By breaking into the wire services, some of Wall Street’s most vital and unnoticed information hubs, investigators said the hackers and traders were able to defraud investors on a massive scale while leaving no public trace, a worrying development for the increasingly intricate networks that keep the financial world online.
Two Ukrainian hackers, Oleksandr Ieremenko, 23, and Ivan Turchynov, 27, were said to have spearheaded the scheme, by cracking into the newswires and then listing the information on secret outposts accessed by traders in the U.S., Russia, Ukraine, Malta, Cyprus and France.
The hackers, who breached the wires and swiped employee credentials through a series of attacks, shared the stolen intelligence with a black-market network of traders, who would then pay the hackers a cut of their ill-gotten profits, indictments show.
Speaking in Russian, Turchynov said in an online chat in 2011 that rogue traders who made money from the hacked information would need to share a cut of their “seasonal” profits, according to the indictment. He added, “If you get really high with time you pay a fixed amount of dough a month.”
The hackers, who called the early-accessed filings “fresh stuff,” masked their movements through proxy servers and stolen employee identities, and recruited traders with videos showcasing how swiftly they could steal corporate data before its release. Traders kept “shopping lists” of the releases they wanted from select public companies, many of whom were large Fortune 500 conglomerates with heavy interest in market trading.
The ability to see a stock’s near-future generated windfalls at warp speed; in one instance, traders made half a million dollars in 36 minutes. In a 2013 scheme, the traders bought more than $8 million in shares of Align Technology after stolen documents showed that the medical-device maker’s revenues had recently soared. One day later, when the news went public, the traders cashed out for a profit of more than $1.4 million.
The hackers tapped an armament of brute-force, injection and “spear-phishing” attacks, bulldozing through security systems, implanting malicious code or persuading employees to click on booby-trapped links.
SEC investigators unraveled the scheme with the help of “enhanced trading surveillance” technology, White said, which can comb through millions of financial trades, track suspicious behavior and otherwise sniff out threats to “the integrity of our markets.”
The charged traders included Vitaly Korchevsky, 49, an investment advisor who ran once managed mutual funds for Morgan Stanley; Arkadiy Dubovoy, 50, and Igor Dubovoy, 28, a father-and-son team living in Alpharetta, Georgia; and a relative, Pavel Dubovoy, 32, in Ukraine.
The traders were helped by four co-conspirators in Alpharetta and Suwanee, Georgia; Glenn Mills, Pennsylvania; and Brooklyn, two of whom were formerly broker-dealers registered with the SEC. The indictments and complaints did not list attorneys for those charged.
These hackers aren’t alone in setting their sights on hyper-profitable market-moving events.
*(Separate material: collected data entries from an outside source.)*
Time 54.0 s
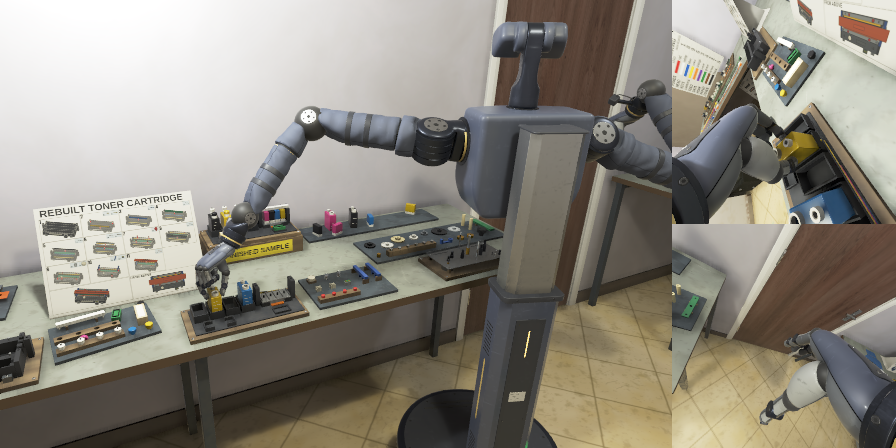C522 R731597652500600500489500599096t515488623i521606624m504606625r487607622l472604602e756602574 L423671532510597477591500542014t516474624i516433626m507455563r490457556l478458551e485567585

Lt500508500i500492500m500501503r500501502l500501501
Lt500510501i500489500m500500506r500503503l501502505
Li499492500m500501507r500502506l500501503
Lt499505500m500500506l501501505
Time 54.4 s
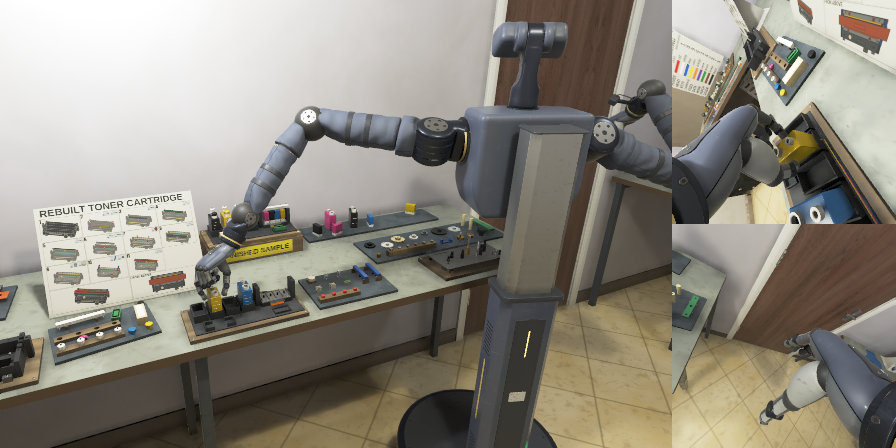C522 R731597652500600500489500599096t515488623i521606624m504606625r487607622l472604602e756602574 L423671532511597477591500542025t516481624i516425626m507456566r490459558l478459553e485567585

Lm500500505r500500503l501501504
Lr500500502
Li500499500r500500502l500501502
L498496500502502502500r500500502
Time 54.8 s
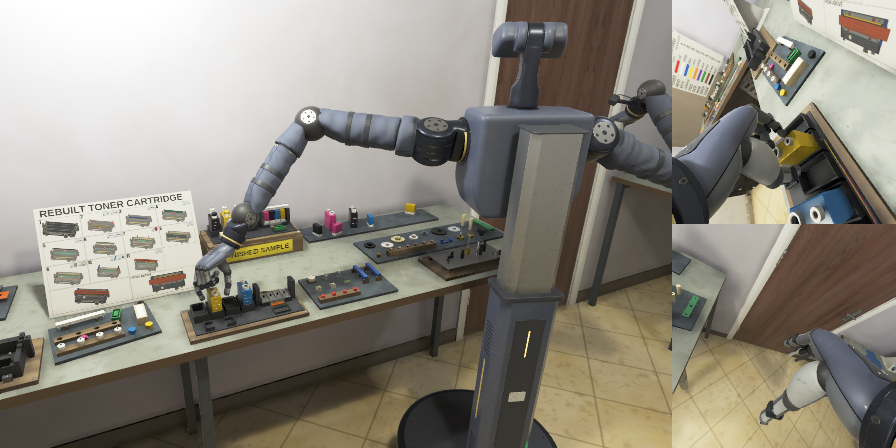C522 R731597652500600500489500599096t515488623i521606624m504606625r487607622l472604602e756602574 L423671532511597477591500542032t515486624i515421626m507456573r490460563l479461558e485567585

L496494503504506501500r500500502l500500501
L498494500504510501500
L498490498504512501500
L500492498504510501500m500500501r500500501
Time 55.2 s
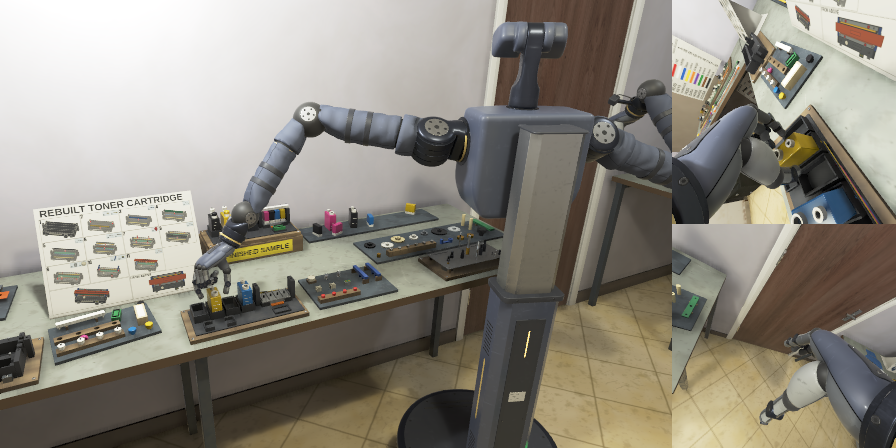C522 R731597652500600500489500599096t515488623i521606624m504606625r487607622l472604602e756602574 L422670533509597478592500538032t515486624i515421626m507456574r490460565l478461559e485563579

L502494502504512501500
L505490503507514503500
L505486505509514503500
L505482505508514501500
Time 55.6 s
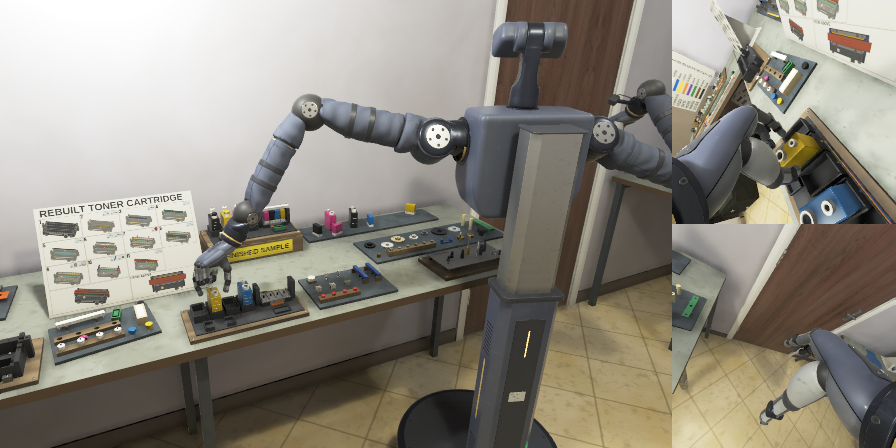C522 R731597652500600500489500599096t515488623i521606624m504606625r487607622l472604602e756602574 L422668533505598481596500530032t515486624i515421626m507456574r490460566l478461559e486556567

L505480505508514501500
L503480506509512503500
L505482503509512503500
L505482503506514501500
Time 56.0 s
In December, FireEye told the Federal Bureau of Investigation that another hacker group, called FIN4, had targeted the computer networks of more than 100 health care, law and pharmaceutical firms, hoping to grab insider intelligence on “impending market catalysts” that could help the group rake in cash from lucrative trades.
The case also echoes a decade-old scheme masterminded by two employees of Estonian financial-services firm Lohmus Haavel & Viisemann, whose theft of Business Wire releases netted them nearly $8 million in illicit profits before their arrest. The firm agreed to a civil settlement and $14 million in fines.
The wire services said they were cooperating closely with federal investigators, and Business Wire, a subsidiary of Warren Buffett’s investment empire Berkshire Hathaway, said it had hired a cybersecurity team to test its systems and ensure its “network is fully operational and secure.”